ロシアは日曜日、 NATO国境付近の北極海バレンツ海でフリゲート艦から3M22ジルコン極超音速ミサイルを発射した際の画像を公開した。この発射は、ロシアの無人機数機がNATO加盟国のポーランドとルーマニアの領空を侵犯した数日後に発生し、西側諸国との緊張が高まる中で行われた。
ジルコンの試験は、ベラルーシとの合同演習「ザーパド2025」の一環である。ザーパド2025は、両同盟国の防衛能力と連携能力を評価することを目的とした1週間の軍事演習である。また、この試験は、ウクライナ侵攻開始から3年以上が経過したにもかかわらず、ロシア軍が大きな損失を被っているにもかかわらず、その戦力が依然として弱まっていないことを示すものでもある。
テレグラムで最初に共有された動画では、フリゲート艦「アドミラル・ゴロフコ」の乗組員が、西側をノルウェー海に接するバレンツ海の標的に向けて「ジルコン」を発射している様子が映っている。ロシア国防省によると、標的は同艦の極超音速ミサイルの直撃によって破壊された。このミサイルは最大1,000キロメートルの距離まで到達し、マッハ9(音速の9倍)で飛行する。
画像には、スコーイSu-34超音速戦闘爆撃機の訓練の様子も写っている。この2人乗りの戦闘爆撃機は、最大8トンの武装を搭載し、給油なしで最大2,485マイル(4,000キロメートル)飛行できる(外部燃料タンクを使用すると4,350マイル(7,000キロメートル)以上飛行できる)。
ロシアがウクライナの民間人標的に対して、ジルコンやキンジャールといった極超音速ミサイルを使用したという証拠がある。これらのミサイルは迎撃が事実上不可能である。これは、ミサイルの速度だけでなく、機動性にも優れているためである。ミサイルは飛行中に進路を変更し、(限定的ではあるが)防衛システムを回避することができる。

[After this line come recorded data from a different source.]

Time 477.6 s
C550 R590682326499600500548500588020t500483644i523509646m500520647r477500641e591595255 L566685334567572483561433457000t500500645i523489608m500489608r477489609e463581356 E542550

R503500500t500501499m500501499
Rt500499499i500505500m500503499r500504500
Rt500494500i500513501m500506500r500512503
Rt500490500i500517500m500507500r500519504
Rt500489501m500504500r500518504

2024年11月17日、空爆中にキエフの5階建ての住宅に命中したロシアの極超音速ミサイル「ジルコン」の残骸。
セルゲイ・スピンスキー/AFP via Getty Images故意の挑発か事故か?
今週、NATOはロシアの無人機によるポーランドとルーマニアの領空侵犯が相次いだことを受け、国際的な警戒を強めた。ロシア・ウクライナ戦争において、少なくともこれほどの規模の領空侵犯は記録されていない。9月10日には、少なくとも19機のロシア製無人機がポーランド領空に侵入し、NATO戦闘機によって迎撃・撃墜されたが、地上に大きな被害はなかった。ポーランド政府はこの事件を「前例のない侵害」であり「大規模な挑発」だと表現し、NATO事務総長のマルク・ルッテ氏も同様の見解を示した。

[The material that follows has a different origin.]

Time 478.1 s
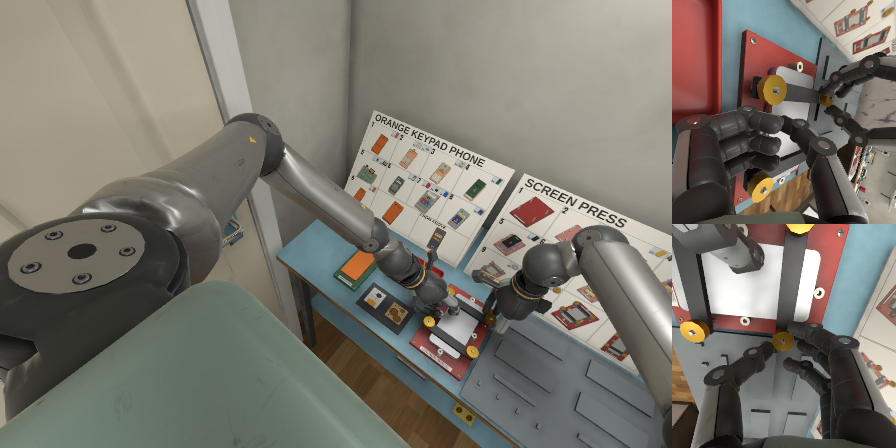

ポーランドはその後、NATO憲章第4条を援用した。同条は、NATO加盟国間の協議メカニズムを規定し、「合意に達し行動を起こす前に、意見や情報を交換し、問題を議論する」ことを目的としている。加盟国間のこの議論を受け、加盟国はミサイルやドローンの脅威に対抗するため、先進的な戦闘機や防衛システムの配備などを通じて、同盟国の東部戦線の防衛態勢を強化する軍事イニシアチブ「東部哨戒作戦」を開始した。

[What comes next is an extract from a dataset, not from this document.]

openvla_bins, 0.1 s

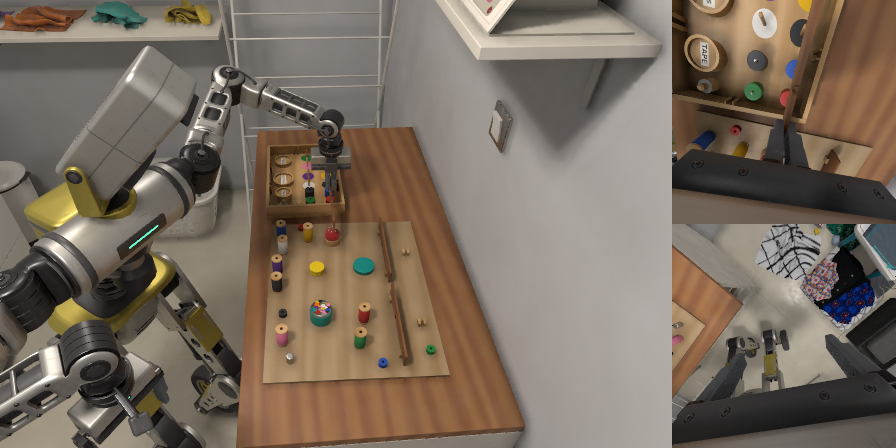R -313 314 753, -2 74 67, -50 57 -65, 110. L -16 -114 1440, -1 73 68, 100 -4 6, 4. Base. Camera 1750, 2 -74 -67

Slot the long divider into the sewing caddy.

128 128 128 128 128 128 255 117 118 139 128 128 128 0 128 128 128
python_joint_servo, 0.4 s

9月13日、ルーマニアがロシアからとみられるドローンを領空内に検知したため、再び警報が発令された。NATO領空へのロシア製ドローンの侵入は、国際社会から広く非難を浴びた。米国は被害を受けた国々への支持を表明した。「これは容認できない、遺憾で危険な出来事だ」と、マルコ・ルビオ米国務長官は述べた。「ドローンが意図的に発射されたことは疑いようがない。問題は、ポーランドへの侵入が意図されていたかどうかだ」。ロシア政府はポーランドを標的にしていなかったと主張し、ベラルーシはドローンが当初の軌道から外れたと主張した。
ロシアとベラルーシによる合同軍事演習「ザーパド2025」は、説明を試みる試みにもかかわらず、東欧の緊張緩和にはほとんど役立っていない。両国は演習が防衛的な性質のものと主張しているものの、NATO国境に近い場所での演習や北極圏での極超音速ミサイルの実験は、大西洋同盟加盟国の間で新たな懸念を引き起こしている。